- Conference: Pacific Coast Conference
- Record: 1–8 (0–3 PCC)
- Head coach: Raymond A. Curfman (3rd season);
- Home stadium: Neale Stadium

= 1953 Idaho Vandals football team =

American college football season

The 1953 Idaho Vandals football team represented the University of Idaho in the 1953 college football season. The Vandals were led by third-year head coach Raymond A. Curfman and were members of the Pacific Coast Conference. Home games were played on campus at Neale Stadium in Moscow, with two games in Boise at old Bronco Stadium at Boise Junior College.

Led on the field by quarterback George Eidam, Idaho compiled a 1–8 record and were winless in their three PCC games.

The Vandals suffered another loss in the Battle of the Palouse with neighbor Washington State, falling, 30–13, at Neale Stadium on October 17. It ran the winless streak against the Cougars to 27 games, a record of 0–25–2 since taking three straight from 1923 to 1925; the Vandals broke the streak the next year in Pullman under new head coach Skip Stahley.

In the rivalry game with Montana at Missoula two weeks earlier, the Vandals ran their winning streak over the Grizzlies to three and retained the Little Brown Stein. Idaho scored twenty unanswered points to win 20–12, in their sole victory of the season.

Curfman made headlines in 1953 as his overmatched Vandals struggled in conference play in the PCC, and was under fire from alumni and boosters after a disappointing season.
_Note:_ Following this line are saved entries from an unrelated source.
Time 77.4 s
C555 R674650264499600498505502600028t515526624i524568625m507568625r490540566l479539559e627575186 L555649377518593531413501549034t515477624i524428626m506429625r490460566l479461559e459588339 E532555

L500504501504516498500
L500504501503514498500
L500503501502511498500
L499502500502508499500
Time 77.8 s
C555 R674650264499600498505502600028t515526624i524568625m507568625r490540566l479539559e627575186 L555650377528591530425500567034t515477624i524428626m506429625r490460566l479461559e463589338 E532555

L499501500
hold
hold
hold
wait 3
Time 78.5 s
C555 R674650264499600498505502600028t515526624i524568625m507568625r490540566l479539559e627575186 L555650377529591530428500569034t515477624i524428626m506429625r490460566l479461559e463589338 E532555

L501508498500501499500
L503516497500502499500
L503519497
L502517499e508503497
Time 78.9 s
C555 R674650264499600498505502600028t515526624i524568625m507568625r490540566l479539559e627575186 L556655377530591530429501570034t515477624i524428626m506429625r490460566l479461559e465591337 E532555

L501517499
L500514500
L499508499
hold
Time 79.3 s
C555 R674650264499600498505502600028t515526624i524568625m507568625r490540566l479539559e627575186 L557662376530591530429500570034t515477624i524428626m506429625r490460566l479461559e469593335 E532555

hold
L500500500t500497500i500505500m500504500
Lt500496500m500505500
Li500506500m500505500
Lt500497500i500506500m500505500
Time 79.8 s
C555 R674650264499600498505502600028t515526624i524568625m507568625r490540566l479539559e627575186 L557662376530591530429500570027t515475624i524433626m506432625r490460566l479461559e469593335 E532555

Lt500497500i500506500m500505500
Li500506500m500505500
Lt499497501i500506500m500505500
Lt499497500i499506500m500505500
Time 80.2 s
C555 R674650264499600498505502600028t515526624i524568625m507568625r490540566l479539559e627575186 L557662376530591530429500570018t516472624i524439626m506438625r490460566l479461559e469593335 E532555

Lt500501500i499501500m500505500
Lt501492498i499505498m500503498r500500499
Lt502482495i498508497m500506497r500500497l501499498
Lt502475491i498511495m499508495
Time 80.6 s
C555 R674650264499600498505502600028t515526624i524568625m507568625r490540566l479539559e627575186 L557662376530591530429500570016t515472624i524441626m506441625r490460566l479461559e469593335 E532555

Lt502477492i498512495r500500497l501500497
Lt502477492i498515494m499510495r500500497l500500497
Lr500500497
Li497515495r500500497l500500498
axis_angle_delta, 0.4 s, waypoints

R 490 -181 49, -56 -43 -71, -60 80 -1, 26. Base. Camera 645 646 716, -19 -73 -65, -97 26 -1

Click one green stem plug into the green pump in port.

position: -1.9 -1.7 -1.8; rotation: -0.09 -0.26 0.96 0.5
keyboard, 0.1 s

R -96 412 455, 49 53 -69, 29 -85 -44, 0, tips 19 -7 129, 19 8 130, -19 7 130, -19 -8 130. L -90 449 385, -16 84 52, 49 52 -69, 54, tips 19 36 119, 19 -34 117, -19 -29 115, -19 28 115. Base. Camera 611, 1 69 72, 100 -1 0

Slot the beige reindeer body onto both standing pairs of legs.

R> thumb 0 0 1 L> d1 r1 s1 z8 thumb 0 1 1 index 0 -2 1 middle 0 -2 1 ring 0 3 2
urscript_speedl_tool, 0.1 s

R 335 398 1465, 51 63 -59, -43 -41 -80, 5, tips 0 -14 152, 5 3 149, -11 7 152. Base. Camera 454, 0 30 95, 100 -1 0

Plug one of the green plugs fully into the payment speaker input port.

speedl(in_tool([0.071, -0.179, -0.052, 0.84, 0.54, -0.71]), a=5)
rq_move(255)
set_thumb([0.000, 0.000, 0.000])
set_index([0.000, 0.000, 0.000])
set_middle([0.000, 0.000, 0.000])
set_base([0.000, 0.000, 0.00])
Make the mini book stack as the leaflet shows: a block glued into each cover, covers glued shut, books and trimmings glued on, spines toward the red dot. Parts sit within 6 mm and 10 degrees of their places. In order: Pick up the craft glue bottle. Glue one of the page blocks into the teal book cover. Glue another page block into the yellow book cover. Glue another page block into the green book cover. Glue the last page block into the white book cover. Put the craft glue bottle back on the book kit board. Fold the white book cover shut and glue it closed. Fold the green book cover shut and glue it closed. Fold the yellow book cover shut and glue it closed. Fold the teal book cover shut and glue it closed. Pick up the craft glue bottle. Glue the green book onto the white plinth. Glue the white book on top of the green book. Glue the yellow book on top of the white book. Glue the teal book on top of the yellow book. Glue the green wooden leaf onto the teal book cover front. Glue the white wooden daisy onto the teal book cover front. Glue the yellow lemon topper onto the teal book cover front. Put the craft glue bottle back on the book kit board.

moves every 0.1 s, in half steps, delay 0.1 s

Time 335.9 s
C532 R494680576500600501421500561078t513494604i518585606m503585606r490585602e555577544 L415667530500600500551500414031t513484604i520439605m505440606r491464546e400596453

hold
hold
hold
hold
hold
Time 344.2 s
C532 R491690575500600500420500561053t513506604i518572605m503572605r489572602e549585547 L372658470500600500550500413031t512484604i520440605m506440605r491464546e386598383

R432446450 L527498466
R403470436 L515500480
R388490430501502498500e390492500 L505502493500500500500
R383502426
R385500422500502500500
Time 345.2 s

Following his resignation in December, he was hired as the business manager for the Spokane Indians minor league baseball team in January 1954.

==Schedule==

| Date | Time | Opponent | Site | Result | Attendance | Source |
| September 18 | 7:00 pm | at San Jose State* | Spartan Stadium; San Jose, CA; | L 6–34 | 8,500–12,000 |  |
| September 26 | 7:00 pm | at Utah* | Ute Stadium; Salt Lake City, UT; | L 0–21 | 17,361 |  |
| October 3 |  | at Montana* | Dornblaser Field; Missoula, MT (Little Brown Stein); | W 20–12 | 5,294 |  |
| October 10 | 1:00 pm | vs. BYU* | old Bronco Stadium; Boise, ID; | L 14–20 | 8,600 |  |
| October 17 | 2:00 pm | Washington State | Neale Stadium; Moscow, ID (Battle of the Palouse); | L 13–30 | 10,880 |  |
| October 24 | 2:00 pm | Oregon State | Neale Stadium; Moscow, ID; | L 0–19 | 9,200 |  |
| November 7 | 1:30 pm | at Oregon | Hayward Field; Eugene, OR; | L 6–25 | 10,000 |  |
| November 14 | 1:30 pm | Pacific (CA)* | Neale Stadium; Moscow, OD; | L 0–33 | 3,000 |  |
| November 21 | 1:00 pm | vs. Utah State* | old Bronco Stadium; Boise, ID; | L 7–19 | 5,000 |  |
*Non-conference game; Homecoming; All times are in Pacific time; Source: ;

==Coaching staff==
- Chuck Gottfried, line
- Dixie B. White, backs
- Mack Flenniken, ends
- Clem Parberry, freshmen

==All-conference==
No Vandals were on the All-PCC team; fullback Flip Kleffner was named to the second team and center Mel Bertrand was honorable mention.

==NFL draft==
One senior from the 1953 Vandals was selected in the 1954 NFL draft:

| Player | Position | Round | Pick | Franchise |
| Mel Bertrand | C | 29th | 349 | Detroit Lions |

One junior was selected in the 1955 NFL draft:

| Player | Position | Round | Pick | Franchise |
| Burdette Hess | G | 15th | 178 | San Francisco 49ers |

- Often incorrectly listed as a UI Vandal, tackle Norm Hayes (1954 draft, #217) played at the College of Idaho in Caldwell.